Sixième rendez-vous annuel des poètes - Mosaïque poétique

Le sixième rendez-vous annuel des poètes s'amorce aujourd'hui dans la métropole avec une programmation élargie, dans le contexte de Montréal, capitale mondiale du livre.

«Il y a un effet mosaïque dans la façon dont notre programme est construit, et c'est le but», explique au Devoir Isabelle Courteau, directrice générale de la Maison de la poésie, qui organise l'événement. «Il s'agit de pouvoir présenter au public tout ce qui se fait, d'accueillir les poètes de toutes les tendances, de découvrir ce qui s'est passé dans l'année, de parler de nouveaux projets.»

L'habituel chapiteau monté sur la place Gérald-Godin, au métro Mont-Royal, abritera une soixantaine d'éditeurs de la francophonie, et plus de tables rondes que les éditions passées.
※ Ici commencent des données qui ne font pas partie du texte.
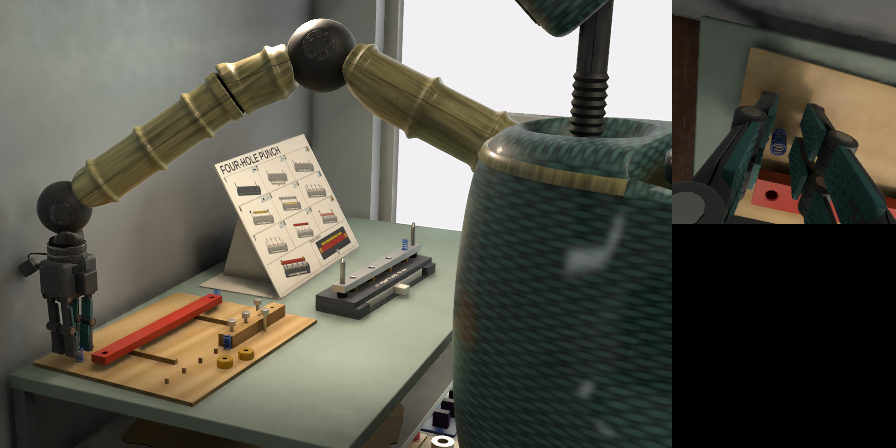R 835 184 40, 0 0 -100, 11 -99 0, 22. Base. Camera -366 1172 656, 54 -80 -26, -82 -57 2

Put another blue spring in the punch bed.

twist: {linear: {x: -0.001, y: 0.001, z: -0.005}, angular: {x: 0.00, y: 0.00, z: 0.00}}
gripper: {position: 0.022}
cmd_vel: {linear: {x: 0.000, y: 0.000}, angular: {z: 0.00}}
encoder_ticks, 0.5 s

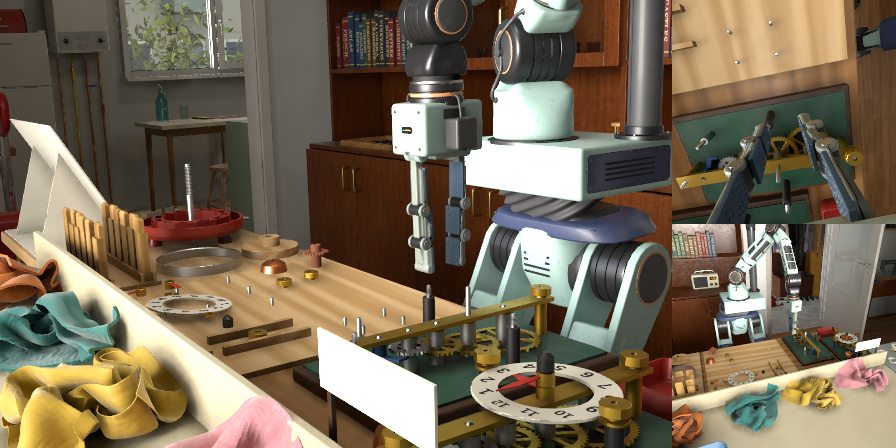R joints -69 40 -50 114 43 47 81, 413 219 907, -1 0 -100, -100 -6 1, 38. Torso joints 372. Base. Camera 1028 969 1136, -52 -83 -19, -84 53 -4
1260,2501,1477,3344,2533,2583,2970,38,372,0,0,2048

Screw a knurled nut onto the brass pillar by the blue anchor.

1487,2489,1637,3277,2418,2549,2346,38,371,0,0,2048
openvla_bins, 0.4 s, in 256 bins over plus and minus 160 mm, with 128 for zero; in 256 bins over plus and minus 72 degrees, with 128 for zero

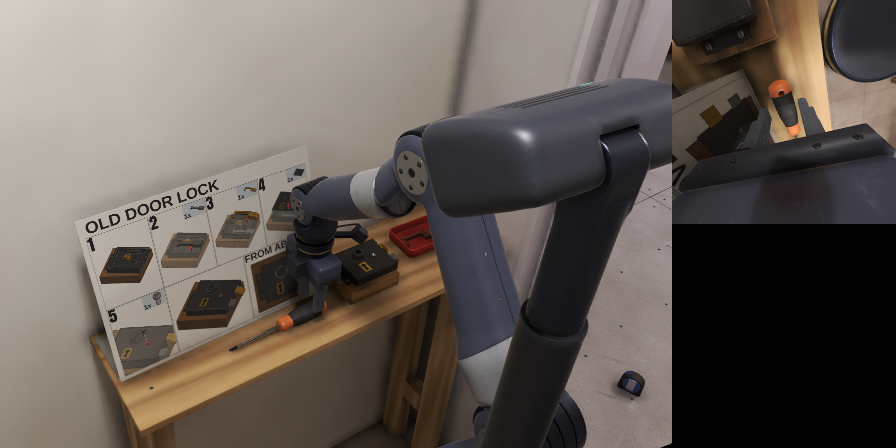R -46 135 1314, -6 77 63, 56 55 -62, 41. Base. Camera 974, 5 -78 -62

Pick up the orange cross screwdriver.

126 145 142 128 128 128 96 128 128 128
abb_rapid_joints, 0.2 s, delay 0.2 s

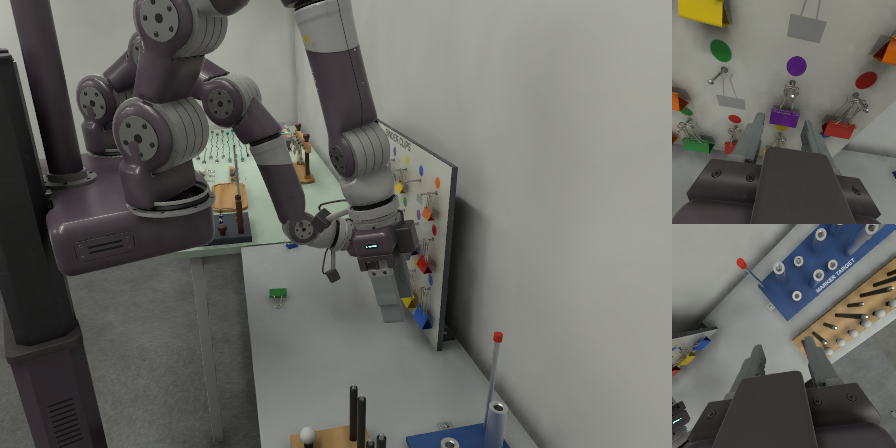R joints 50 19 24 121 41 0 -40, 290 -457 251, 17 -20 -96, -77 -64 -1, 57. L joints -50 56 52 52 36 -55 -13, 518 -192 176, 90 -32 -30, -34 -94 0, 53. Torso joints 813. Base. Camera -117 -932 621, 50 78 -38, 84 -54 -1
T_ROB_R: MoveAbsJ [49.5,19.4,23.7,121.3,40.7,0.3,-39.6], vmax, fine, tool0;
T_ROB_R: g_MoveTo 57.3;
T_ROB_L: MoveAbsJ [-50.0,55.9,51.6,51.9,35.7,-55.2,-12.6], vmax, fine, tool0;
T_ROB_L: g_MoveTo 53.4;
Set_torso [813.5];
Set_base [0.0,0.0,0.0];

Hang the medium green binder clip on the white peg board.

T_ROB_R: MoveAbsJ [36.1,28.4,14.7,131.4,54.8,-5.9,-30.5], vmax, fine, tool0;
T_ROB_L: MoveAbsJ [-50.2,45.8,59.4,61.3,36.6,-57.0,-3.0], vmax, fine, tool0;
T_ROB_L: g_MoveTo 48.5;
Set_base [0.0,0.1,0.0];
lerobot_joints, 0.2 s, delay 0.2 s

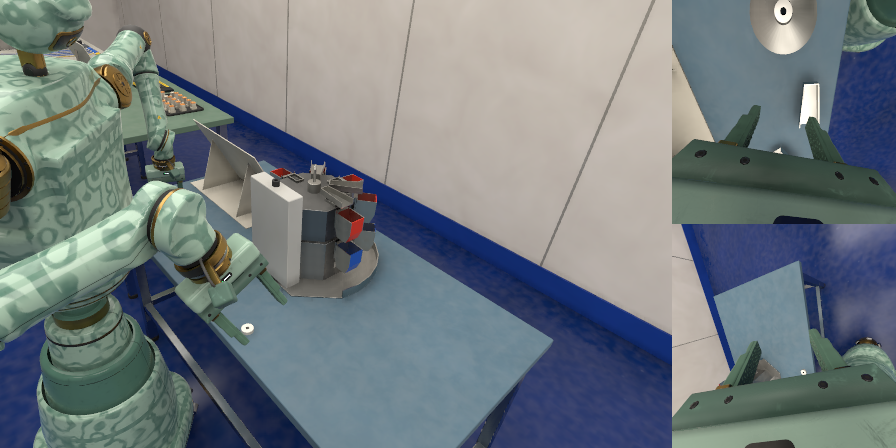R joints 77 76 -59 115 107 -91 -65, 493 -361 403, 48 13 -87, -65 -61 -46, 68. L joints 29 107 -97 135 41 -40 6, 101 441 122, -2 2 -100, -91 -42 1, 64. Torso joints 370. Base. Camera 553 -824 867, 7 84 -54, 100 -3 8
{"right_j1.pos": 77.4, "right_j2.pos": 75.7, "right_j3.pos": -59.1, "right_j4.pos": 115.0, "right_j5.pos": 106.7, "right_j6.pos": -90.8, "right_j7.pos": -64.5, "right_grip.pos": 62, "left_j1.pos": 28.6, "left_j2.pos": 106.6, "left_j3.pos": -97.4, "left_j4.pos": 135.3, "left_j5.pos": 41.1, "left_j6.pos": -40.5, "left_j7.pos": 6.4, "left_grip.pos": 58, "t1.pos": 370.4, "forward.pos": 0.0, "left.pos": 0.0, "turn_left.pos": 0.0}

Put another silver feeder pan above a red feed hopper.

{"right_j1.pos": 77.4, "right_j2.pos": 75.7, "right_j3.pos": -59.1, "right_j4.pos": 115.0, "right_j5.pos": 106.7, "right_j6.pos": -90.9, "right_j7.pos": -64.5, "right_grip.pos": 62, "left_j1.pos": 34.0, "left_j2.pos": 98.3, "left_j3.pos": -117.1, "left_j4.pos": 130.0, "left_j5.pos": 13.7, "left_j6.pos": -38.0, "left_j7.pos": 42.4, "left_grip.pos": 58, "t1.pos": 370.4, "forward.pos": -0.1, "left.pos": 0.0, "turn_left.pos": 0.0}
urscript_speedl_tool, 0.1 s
Sur le thème «Passeurs de vers», le Marché cherche à rapprocher davantage le public des poètes en organisant notamment son colloque sur la question de la critique, qui sert souvent d'entremetteur entre poètes et lecteurs mais se fait rare par les temps qui courent.

«C'est une activité presque clandestine par rapport à tout ce qui se publie», déplore le poète Bernard Pozier, qui participe au débat aujourd'hui. «Les gens ne peuvent être proprement informés», puisqu'ils n'ont accès qu'à une infime portion de ce qui existe. Il regrette qu'on colporte l'idée selon laquelle la poésie est d'accès difficile. «C'est une question de choix de société», croit-il plutôt, évoquant l'époque où les journaux publiaient un poème par jour, visibilité aujourd'hui accordée aux cotes en Bourse.
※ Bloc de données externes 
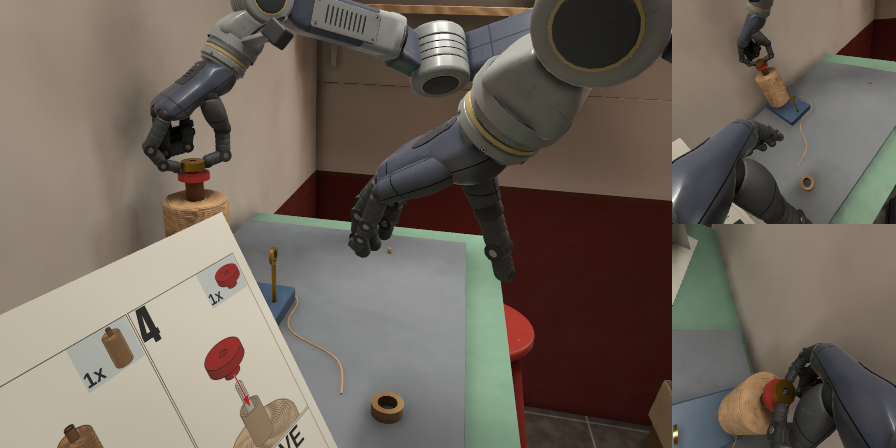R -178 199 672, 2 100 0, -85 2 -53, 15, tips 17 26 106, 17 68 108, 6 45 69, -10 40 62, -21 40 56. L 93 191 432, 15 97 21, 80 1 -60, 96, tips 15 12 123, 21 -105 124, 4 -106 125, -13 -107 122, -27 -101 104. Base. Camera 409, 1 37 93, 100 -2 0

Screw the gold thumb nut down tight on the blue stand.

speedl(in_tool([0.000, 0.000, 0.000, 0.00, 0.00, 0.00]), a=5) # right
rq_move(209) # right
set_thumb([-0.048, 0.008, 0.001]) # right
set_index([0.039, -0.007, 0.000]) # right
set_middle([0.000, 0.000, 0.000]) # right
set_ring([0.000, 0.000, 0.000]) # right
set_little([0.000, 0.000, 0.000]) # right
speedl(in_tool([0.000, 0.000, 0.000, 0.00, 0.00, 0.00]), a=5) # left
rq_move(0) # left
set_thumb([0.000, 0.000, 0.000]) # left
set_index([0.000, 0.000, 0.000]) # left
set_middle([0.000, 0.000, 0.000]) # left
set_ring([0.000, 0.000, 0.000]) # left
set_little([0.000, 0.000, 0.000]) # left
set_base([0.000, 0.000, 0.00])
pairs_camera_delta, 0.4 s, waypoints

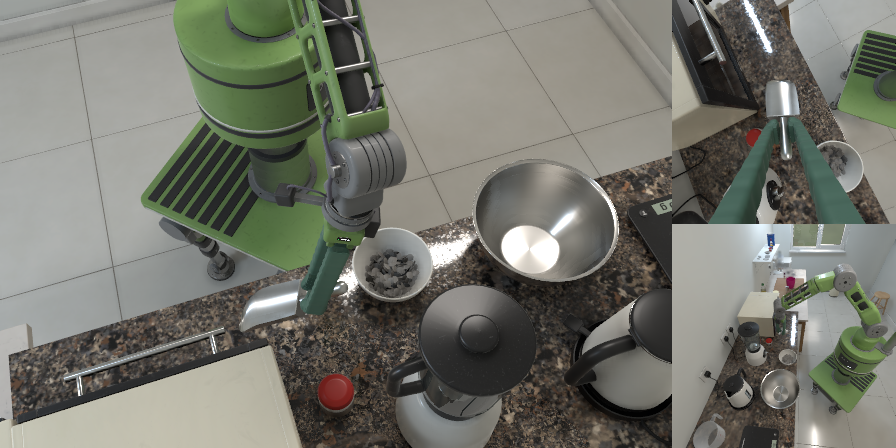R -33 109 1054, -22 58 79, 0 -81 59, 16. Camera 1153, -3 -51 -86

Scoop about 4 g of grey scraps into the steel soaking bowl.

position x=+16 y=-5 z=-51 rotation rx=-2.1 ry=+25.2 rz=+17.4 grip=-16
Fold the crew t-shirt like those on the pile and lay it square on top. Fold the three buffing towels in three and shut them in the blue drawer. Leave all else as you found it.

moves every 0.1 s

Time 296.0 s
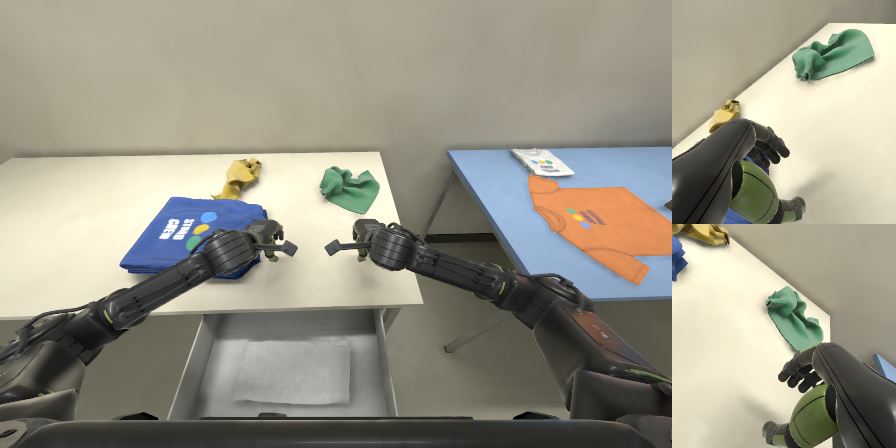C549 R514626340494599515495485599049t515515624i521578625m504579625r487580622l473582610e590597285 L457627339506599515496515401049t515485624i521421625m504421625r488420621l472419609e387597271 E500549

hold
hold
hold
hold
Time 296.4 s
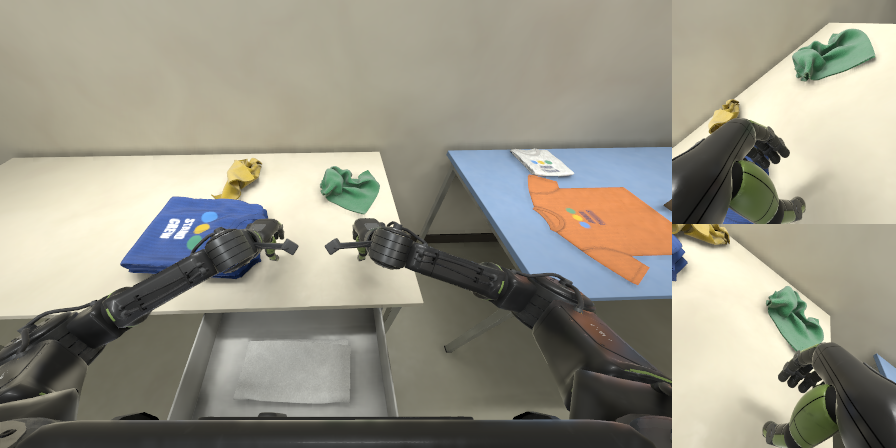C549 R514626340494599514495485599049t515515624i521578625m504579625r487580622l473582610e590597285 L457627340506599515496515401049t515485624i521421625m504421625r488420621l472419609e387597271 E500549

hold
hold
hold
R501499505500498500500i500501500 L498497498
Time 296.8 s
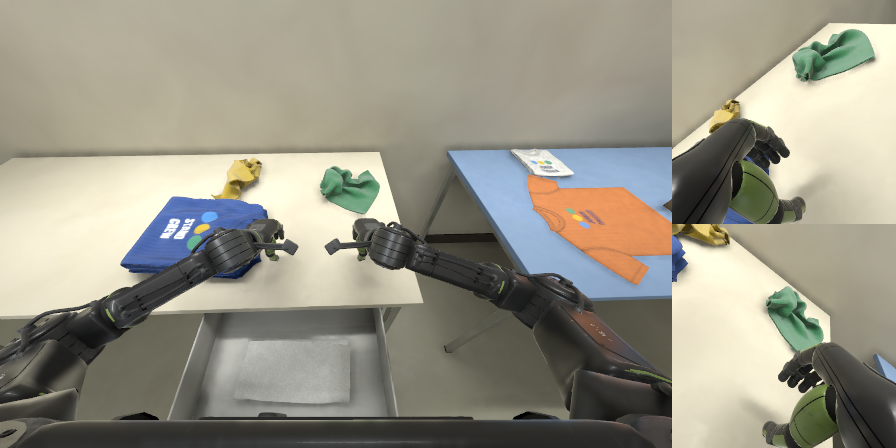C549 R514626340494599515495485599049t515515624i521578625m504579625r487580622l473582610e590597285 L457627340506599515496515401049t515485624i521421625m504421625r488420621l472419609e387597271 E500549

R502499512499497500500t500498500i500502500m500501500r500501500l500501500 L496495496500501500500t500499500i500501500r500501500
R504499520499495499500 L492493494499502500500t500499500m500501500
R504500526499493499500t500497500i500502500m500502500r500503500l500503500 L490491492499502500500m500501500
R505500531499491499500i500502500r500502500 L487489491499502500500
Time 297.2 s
Le colloque se déroule toute la journée cette année afin de donner plus de temps aux échanges entre les participants et l'animatrice Marie-Andrée Lamontagne, mais aussi entre ceux-ci et le public. S'ensuit, demain, une table ronde sur l'évolution de la petite édition animée par le prolifique poète et président d'honneur de la Maison de la poésie, Claude Beausoleil.

Au cours du week-end, l'événement prend toute son ampleur avec une série d'activités sous chapiteau, lectures, tables rondes, ateliers, ainsi qu'un hommage à Fernand Ouellette à la Maison de la culture du Plateau, samedi soir. La soirée de clôture, dimanche, tentera de donner toute la mesure de la vie poétique montréalaise en convoquant sur scène 30 poètes de générations et d'horizons différents, sous la gouverne du metteur en scène Alexis Martin.